The measure says people who engage in a “pattern of activities” intended to identify covert agents and who have “reason to believe that such activities would impair or impede the foreign intelligence activities of the United States” can be prosecuted. Smith said that language was aimed at the publishers of the Covert Action Information Bulletin and others who made it a practice to identify undercover CIA agents.”

It seems to me that whoever leaked this information, in the Bush administration or otherwise, probably wouldn’t meet this part of the standard…

“The measure says people who engage in a “pattern of activities” intended to identify covert agents and who have “reason to believe that such activities would impair or impede the foreign intelligence activities of the United States” can be prosecuted.”.

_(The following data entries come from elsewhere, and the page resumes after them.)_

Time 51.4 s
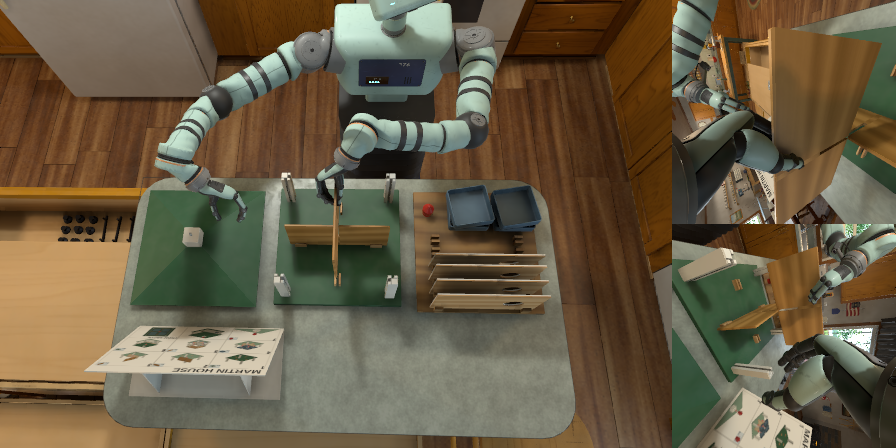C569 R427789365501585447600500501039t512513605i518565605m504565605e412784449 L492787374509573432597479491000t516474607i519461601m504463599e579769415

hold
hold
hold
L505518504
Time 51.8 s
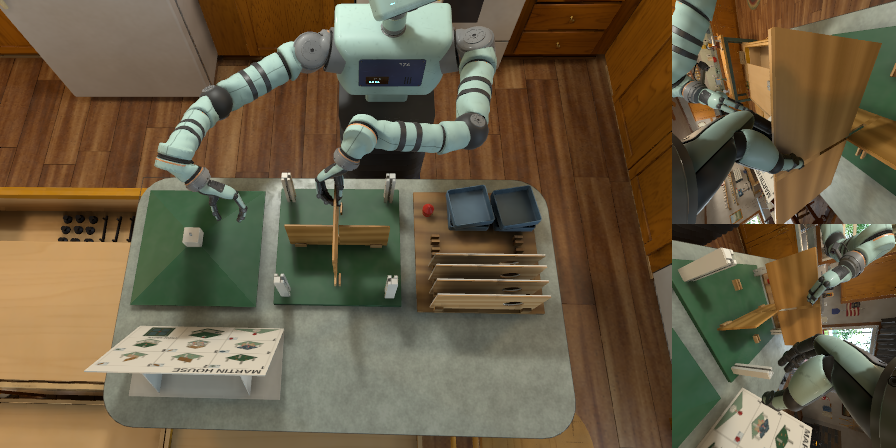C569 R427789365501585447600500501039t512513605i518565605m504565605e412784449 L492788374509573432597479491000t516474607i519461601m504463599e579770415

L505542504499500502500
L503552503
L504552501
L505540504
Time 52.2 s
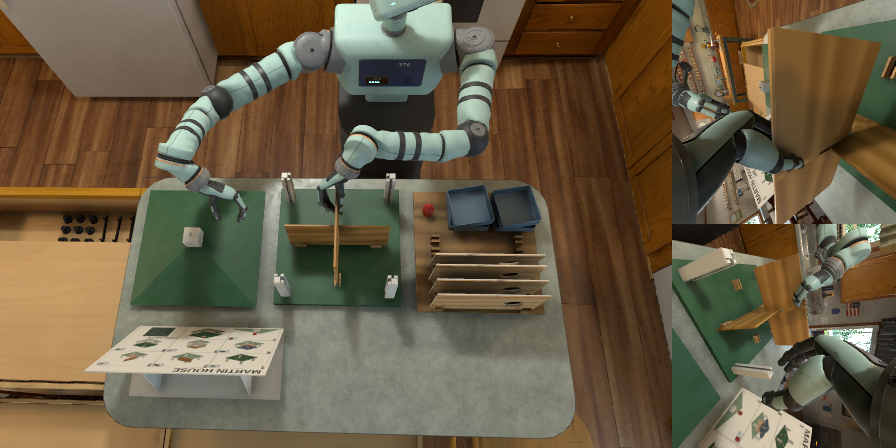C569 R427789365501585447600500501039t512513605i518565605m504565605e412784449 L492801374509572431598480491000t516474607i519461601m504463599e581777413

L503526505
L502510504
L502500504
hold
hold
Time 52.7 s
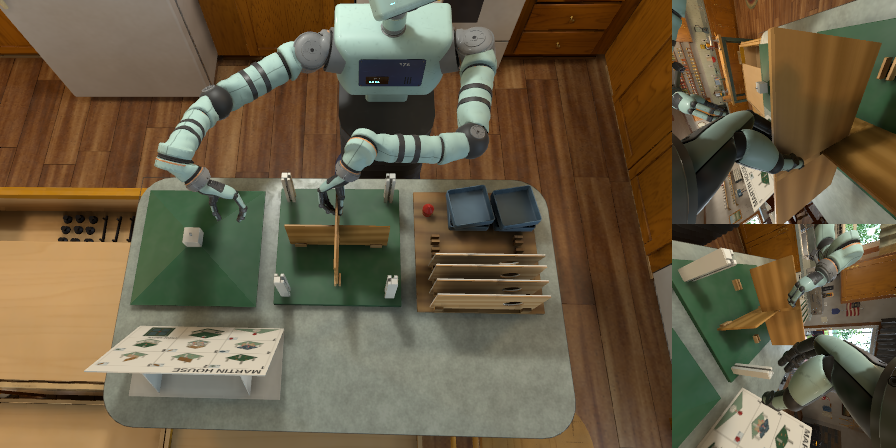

Pulling a pattern of activities out of this, given what we know so far, seems to be a bit of a stretch. But I’m sure the lawyers will haggle that out before this is all over if they ever pin it on someone…

***Update #3***: Novak has now definitively sourced it to a Bush official, although it certainly doesn’t appear to be the sort of malicious leak it’s being portrayed as…

“‘It Was An Offhand Revelation From This Official, Who Is No Partisan Gunslinger. When I Called Another Official For Confirmation, He Said: “Oh, You Know About It.”